Pulitzer Prize-winner Henry Allen ’63, a former culture critic for The Washington Post, will present a lecture about his career, the field of journalism, and the art of writing at Hamilton on Monday, Nov. 2, at 7 p.m., in the Kennedy Auditorium, Taylor Science Center. The lecture is free and open to the public.
Allen was awarded the Pulitzer Prize for Criticism in 2000 for his writings on photography in The Washington Post. A writer and culture critic at the Post for 39 years, he also won the American Society of Newspaper Editors prize for distinguished commentary.

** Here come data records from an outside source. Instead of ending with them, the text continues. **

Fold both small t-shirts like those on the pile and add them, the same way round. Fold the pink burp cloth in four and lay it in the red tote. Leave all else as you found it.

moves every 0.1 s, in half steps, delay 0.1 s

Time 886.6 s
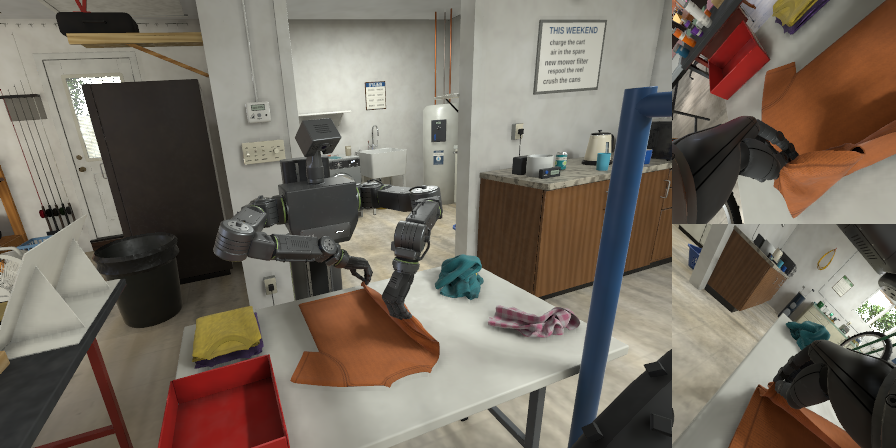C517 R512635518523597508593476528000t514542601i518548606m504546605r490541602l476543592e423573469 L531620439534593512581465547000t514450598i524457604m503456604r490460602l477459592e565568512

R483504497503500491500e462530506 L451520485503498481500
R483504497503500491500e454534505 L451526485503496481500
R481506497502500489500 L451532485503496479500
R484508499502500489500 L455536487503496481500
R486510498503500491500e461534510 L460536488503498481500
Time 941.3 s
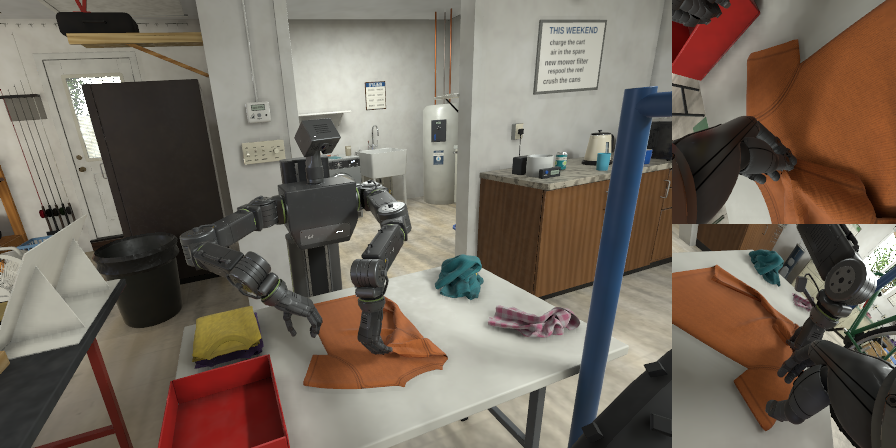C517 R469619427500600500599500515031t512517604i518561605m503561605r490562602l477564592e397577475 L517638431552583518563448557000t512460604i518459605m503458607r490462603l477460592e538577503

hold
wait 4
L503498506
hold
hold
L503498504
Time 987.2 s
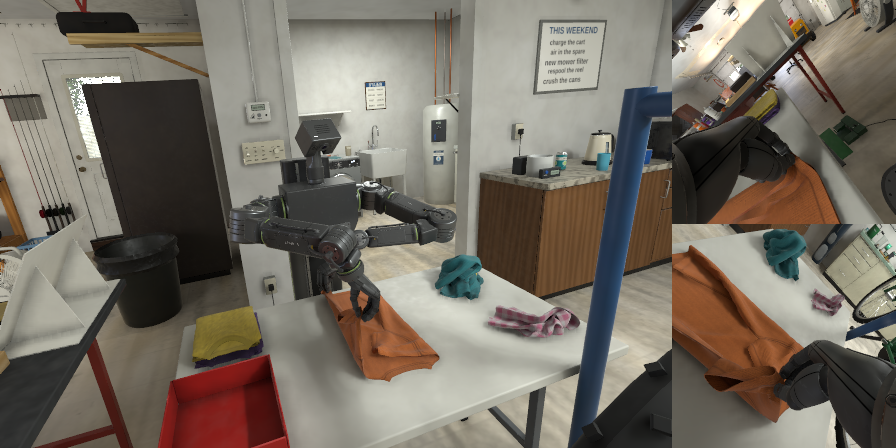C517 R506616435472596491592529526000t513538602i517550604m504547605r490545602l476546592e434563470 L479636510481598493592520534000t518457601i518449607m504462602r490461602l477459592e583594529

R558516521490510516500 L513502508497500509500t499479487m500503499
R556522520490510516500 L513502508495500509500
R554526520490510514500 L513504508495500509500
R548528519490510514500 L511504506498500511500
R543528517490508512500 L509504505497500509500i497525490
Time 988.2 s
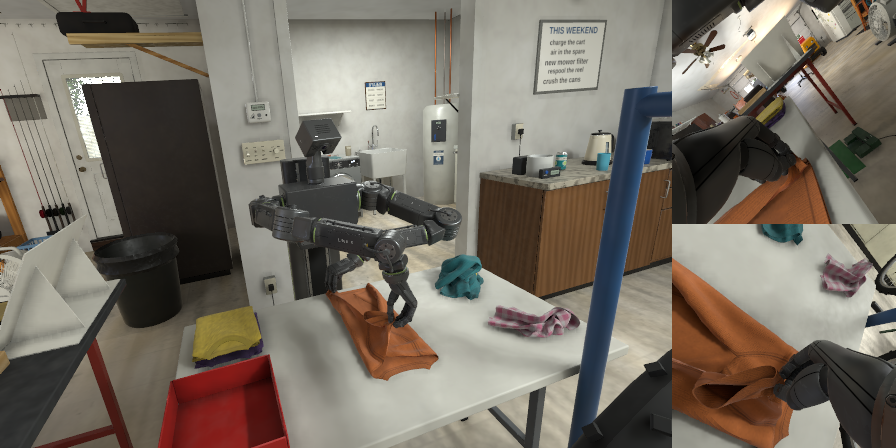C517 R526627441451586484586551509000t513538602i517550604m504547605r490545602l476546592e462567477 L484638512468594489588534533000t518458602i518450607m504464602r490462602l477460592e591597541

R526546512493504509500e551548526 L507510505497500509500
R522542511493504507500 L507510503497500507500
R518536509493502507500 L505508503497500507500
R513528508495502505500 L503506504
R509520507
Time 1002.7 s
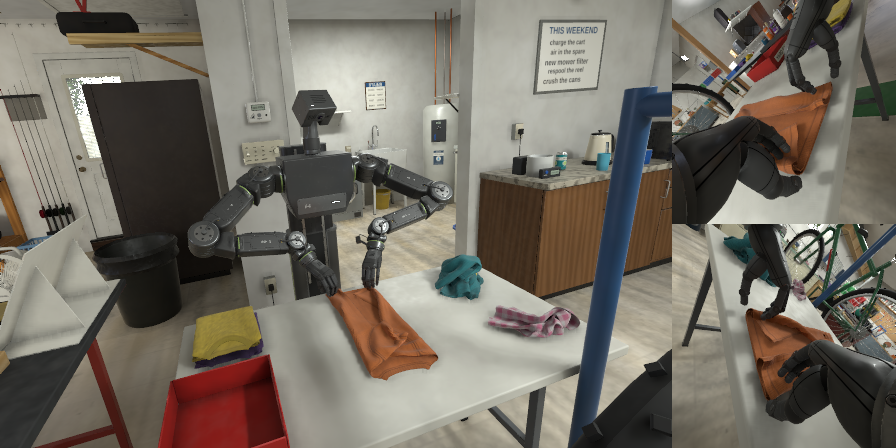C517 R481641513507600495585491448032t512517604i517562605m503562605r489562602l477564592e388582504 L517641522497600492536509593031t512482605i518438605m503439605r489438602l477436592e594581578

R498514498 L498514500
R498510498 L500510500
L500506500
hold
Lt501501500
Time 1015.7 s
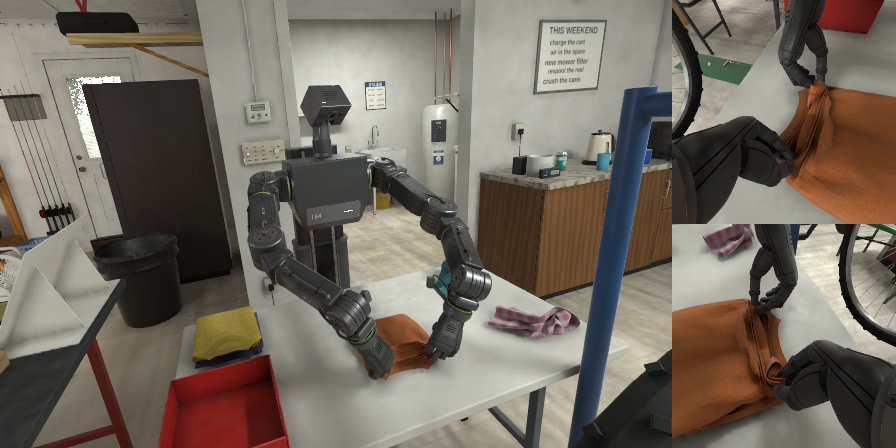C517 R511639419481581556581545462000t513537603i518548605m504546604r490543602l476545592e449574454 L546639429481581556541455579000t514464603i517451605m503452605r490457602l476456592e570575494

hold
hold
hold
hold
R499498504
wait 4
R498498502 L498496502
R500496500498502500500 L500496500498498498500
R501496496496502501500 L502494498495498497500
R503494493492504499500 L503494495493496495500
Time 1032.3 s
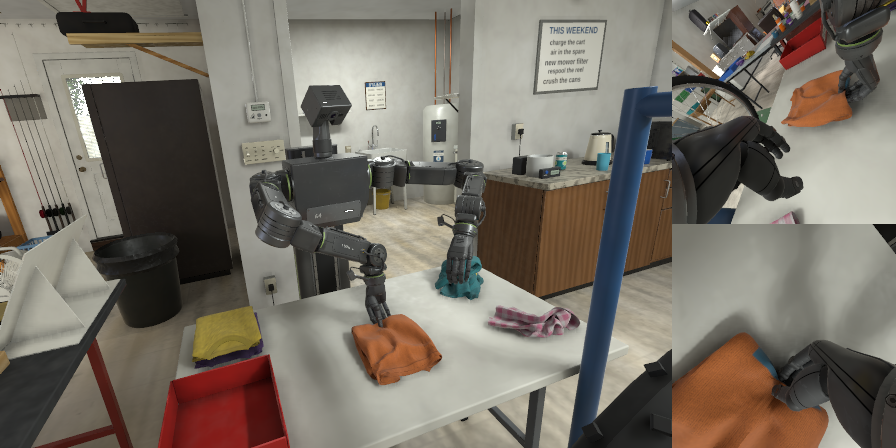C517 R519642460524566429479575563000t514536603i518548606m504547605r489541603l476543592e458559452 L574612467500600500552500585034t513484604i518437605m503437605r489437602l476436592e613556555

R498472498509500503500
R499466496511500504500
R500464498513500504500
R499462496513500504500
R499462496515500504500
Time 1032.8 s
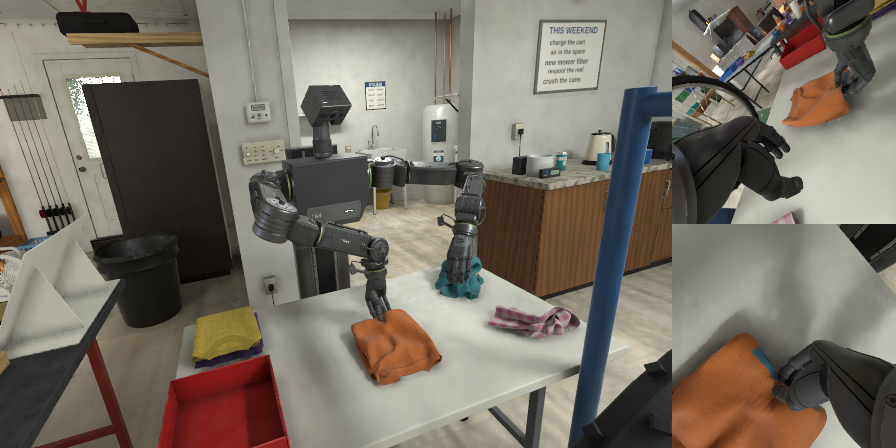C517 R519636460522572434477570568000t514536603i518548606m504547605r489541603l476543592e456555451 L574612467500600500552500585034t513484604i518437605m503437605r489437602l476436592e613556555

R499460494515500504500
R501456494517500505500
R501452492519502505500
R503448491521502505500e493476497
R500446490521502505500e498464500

Allen has been Graham Hovey Lecturer at the University of Michigan and taught an honors course in culture and meaning at the University of Maryland.
He covered the White House and Capitol Hill for the New York News, and joined the Washington Post’s Style section in 1970. Allen was a National Endowment fellow at the University of Michigan in 1975-76.
He is author of a novel, Fool’s Mercy, a collection of essays, Going Too Far Enough, a poetry chapbook, The Museum of Lost Air, and a hardcover version of his Washington Post series on living in the American century, What It Felt Like – Living in the American Century (2000).
Allen is also an artist (painter) and continues to contribute to publications including The New York Times and The Wall Street Journal.
Allen’s lecture is sponsored by The Spectator Journalism Lecture Series.